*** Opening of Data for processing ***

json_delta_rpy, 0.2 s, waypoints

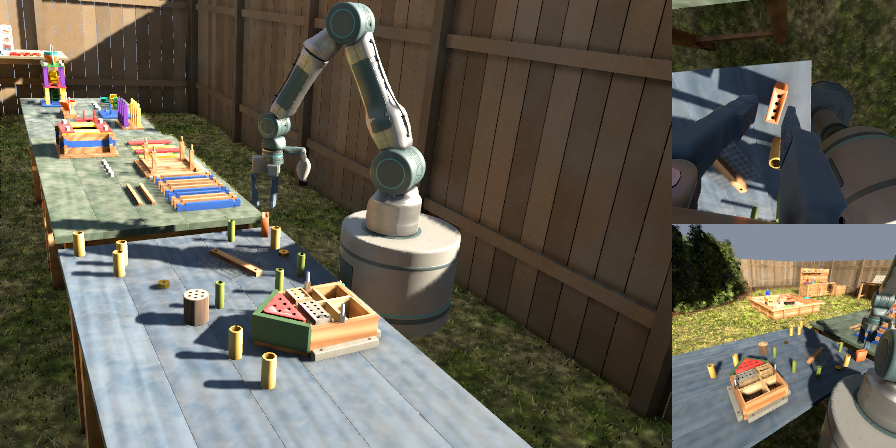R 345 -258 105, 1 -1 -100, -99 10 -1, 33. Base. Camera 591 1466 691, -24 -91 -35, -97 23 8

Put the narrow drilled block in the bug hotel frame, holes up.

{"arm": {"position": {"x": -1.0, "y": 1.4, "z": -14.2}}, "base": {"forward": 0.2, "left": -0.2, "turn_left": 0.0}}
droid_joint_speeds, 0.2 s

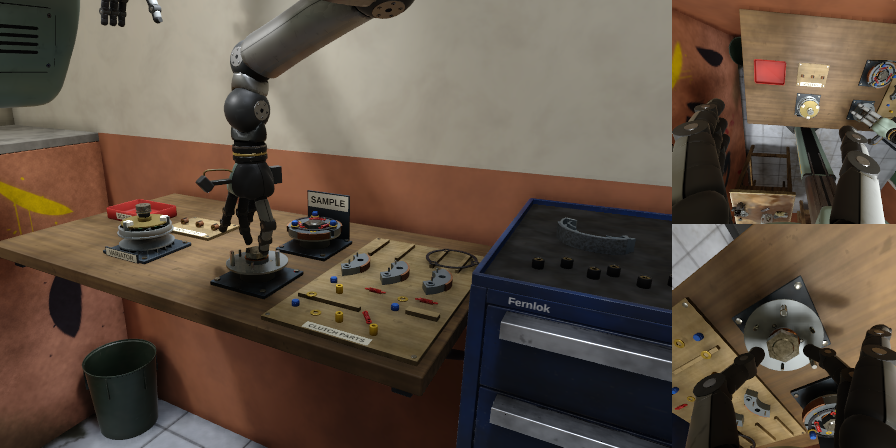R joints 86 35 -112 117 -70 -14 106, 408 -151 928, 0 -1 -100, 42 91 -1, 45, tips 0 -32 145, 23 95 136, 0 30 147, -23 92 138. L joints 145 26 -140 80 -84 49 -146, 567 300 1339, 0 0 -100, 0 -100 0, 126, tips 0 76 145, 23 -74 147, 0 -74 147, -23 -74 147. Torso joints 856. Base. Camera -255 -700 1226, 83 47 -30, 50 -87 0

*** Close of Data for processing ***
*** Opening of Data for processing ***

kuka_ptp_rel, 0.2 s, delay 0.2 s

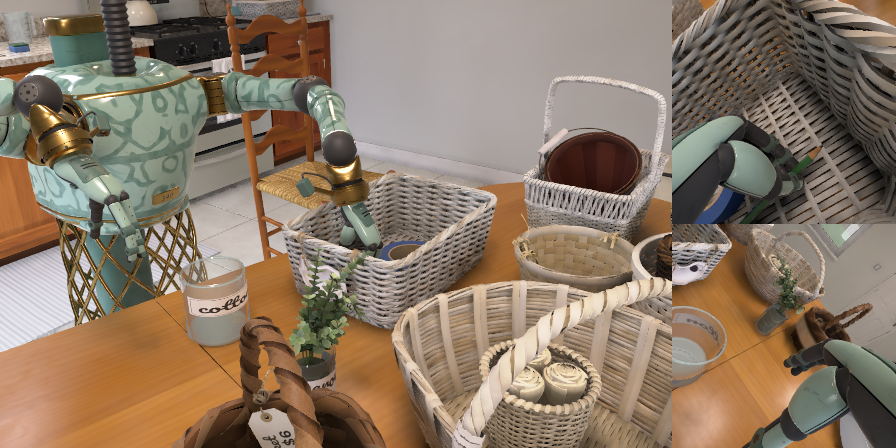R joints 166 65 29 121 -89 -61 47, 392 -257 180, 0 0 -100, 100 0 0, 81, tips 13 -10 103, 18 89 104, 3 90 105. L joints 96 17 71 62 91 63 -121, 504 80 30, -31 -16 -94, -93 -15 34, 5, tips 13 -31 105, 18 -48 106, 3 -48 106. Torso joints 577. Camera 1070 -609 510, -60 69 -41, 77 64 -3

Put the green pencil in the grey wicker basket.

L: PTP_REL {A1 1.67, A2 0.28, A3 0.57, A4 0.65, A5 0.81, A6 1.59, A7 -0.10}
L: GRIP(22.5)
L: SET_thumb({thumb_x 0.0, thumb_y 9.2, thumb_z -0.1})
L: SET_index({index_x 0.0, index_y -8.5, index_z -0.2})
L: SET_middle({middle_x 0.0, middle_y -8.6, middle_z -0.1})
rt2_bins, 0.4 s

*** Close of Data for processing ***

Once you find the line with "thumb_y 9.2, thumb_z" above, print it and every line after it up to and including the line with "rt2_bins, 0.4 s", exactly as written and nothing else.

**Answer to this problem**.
L: SET_thumb({thumb_x 0.0, thumb_y 9.2, thumb_z -0.1})
L: SET_index({index_x 0.0, index_y -8.5, index_z -0.2})
L: SET_middle({middle_x 0.0, middle_y -8.6, middle_z -0.1})
rt2_bins, 0.4 s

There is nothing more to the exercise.